As quoted above, LLMs have a big challenge in reasoning, in that there are many reasoning strategies that could be applied, but it’s hard to get it right on the first attempt. The paper SMART: Self-learning Meta-strategy Agent for Reasoning Tasks introduces the SMART (Self-learning Meta-strategy Agent for Reasoning Tasks) framework, designed to improve LLM accuracy on deductive reasoning tasks by helping the choose the best strategy on the first attempt.
SMART models the strategy selection problem as a Markov Decision Process (MDP). The LLM acts as an agent, selecting a strategy (action) from a set including Chain-of-Thought (CoT), Least-to-Most (L2M), or Program-of-Thought (PoT). The LLM learns a policy to maximize its expected reward using reinforcement learning, updating its strategy selection based on past performance.
Experiments on reasoning datasets like GSM8K, SVAMP, and ASDiv, using LLMs such as Gemma 7B, Mistral 7B, and Qwen2 7B, show significant improvement over baseline models using 8-shot prompting and iterative refinement. SMART achieves up to a 15-point gain on GSM8K and generalizes to out-of-distribution datasets.
SMART demonstrates improved performance as a refinement strategy compared to traditional refinement methods and shows the efficacy of dynamic context-based strategy selection compared to just applying a fixed strategy.
Talker-Reasoner: Agents Thinking Fast and Slow
One of the dichotomies of LLM usage is that often we use LLMs just for a simple, linear task, such as a summarization task or factual question, whereas other queries might require deeper thought. This dichotomy has been recognized as a parallel to the System 1 and System 2 thinking described by Kahneman in “Thinking Fast and Slow.”
The paper Agents Thinking Fast and Slow: A Talker-Reasoner Architecture introduces a novel "Talker-Reasoner" architecture for AI agents to explicitly address these dual requirements of AI agents: Engaging in natural language conversation and performing deliberative planning and reasoning.
The "Talker" agent (System 1) handles rapid, intuitive conversational responses, leveraging available information and memory.
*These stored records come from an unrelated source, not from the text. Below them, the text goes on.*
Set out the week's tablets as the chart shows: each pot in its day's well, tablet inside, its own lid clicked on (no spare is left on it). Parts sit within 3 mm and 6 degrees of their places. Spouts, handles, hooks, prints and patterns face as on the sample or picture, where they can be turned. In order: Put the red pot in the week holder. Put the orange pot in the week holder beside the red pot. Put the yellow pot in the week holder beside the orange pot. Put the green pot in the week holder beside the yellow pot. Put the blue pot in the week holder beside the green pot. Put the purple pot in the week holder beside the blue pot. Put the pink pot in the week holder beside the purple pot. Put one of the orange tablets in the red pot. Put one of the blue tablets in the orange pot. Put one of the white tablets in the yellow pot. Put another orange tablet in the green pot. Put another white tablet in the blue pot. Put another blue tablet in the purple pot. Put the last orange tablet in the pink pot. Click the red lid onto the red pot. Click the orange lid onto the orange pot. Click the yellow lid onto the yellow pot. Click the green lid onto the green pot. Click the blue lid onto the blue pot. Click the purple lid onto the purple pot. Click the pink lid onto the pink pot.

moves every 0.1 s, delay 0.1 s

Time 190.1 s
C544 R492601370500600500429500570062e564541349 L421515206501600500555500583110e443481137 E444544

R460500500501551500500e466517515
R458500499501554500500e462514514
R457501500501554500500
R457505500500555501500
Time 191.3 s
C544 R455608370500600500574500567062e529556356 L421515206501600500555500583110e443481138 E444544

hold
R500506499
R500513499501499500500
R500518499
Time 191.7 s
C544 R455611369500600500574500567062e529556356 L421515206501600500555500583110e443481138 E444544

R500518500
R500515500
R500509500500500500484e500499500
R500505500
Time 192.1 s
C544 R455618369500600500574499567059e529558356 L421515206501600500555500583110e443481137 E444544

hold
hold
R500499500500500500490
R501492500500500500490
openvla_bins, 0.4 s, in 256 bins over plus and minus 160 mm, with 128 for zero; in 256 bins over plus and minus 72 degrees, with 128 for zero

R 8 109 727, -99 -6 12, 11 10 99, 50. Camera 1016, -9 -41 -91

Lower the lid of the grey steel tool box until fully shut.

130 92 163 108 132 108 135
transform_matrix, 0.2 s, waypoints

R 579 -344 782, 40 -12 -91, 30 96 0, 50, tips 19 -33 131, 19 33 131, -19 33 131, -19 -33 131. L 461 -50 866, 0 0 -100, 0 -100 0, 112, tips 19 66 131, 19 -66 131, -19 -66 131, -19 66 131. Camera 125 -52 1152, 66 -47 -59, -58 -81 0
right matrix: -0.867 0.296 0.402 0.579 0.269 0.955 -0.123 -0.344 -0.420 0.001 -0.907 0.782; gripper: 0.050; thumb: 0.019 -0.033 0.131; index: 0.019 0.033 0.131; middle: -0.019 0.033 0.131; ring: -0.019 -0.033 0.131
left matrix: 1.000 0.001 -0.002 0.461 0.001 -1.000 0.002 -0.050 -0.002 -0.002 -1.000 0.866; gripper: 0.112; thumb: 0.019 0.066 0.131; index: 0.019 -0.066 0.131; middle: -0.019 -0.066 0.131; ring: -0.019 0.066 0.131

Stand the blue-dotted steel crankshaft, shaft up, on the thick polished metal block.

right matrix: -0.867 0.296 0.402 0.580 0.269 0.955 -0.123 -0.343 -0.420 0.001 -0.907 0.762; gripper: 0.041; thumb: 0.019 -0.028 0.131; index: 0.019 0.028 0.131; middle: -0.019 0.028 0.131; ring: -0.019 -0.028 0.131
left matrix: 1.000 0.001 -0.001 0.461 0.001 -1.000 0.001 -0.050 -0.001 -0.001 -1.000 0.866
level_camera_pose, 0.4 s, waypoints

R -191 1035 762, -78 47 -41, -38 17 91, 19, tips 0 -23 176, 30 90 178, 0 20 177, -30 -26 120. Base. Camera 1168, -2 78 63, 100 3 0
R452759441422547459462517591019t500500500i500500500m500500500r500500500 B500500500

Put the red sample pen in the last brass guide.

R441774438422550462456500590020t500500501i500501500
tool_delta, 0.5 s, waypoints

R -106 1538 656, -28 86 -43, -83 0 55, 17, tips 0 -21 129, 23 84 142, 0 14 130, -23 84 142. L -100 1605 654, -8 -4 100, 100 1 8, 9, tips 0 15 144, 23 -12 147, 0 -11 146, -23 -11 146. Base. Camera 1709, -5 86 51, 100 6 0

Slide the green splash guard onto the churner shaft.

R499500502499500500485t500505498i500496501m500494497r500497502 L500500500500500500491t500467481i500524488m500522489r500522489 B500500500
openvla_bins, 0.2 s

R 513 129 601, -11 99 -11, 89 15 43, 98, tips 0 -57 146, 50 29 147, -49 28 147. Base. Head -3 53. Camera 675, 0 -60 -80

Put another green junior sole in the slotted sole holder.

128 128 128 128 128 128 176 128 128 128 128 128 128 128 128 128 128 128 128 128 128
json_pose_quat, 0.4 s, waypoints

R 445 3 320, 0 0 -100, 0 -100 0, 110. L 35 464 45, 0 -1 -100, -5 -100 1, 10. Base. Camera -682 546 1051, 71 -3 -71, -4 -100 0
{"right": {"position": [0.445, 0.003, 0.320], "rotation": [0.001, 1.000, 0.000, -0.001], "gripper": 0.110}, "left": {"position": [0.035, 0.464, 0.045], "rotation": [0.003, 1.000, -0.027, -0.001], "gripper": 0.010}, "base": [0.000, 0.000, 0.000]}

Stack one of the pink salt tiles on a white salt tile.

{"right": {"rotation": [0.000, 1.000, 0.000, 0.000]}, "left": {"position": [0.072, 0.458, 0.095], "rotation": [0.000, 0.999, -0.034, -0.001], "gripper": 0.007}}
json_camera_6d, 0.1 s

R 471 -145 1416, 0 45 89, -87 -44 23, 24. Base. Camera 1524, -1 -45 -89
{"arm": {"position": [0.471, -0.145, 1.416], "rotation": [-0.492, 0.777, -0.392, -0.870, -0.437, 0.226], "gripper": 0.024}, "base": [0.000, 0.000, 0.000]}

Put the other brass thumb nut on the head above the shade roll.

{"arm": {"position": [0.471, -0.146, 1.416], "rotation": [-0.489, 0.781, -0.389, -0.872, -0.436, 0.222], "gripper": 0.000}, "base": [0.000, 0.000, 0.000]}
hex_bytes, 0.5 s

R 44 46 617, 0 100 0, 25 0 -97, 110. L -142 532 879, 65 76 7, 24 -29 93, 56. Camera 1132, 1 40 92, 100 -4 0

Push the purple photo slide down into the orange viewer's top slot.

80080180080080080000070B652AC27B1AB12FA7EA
The "Reasoner" agent (System 2) performs slower, more logical multi-step reasoning, planning, tool use and actions. Both systems are implemented with an LLM.
The authors evaluated their architecture in a sleep coaching scenario, examining its strengths and limitations. The Talker excels in initial conversational exchanges. However, for tasks requiring complex planning (e.g., generating a multi-step sleep improvement plan), the Talker's reliance on older belief states can lead to "snap judgments." In such cases, the Talker is instructed to wait for the Reasoner, simulating System 2 overriding System 1.
This work, like prior works mentioned above, suggests that context is important for deciding how and when to apply AI reasoning techniques. This is an obvious conclusion, but less obvious is how an AI model or agent should decide on-the-fly during inference which techniques to apply. AI researchers are diligently developing solutions to this challenge, as the race to advance AI reasoning continues.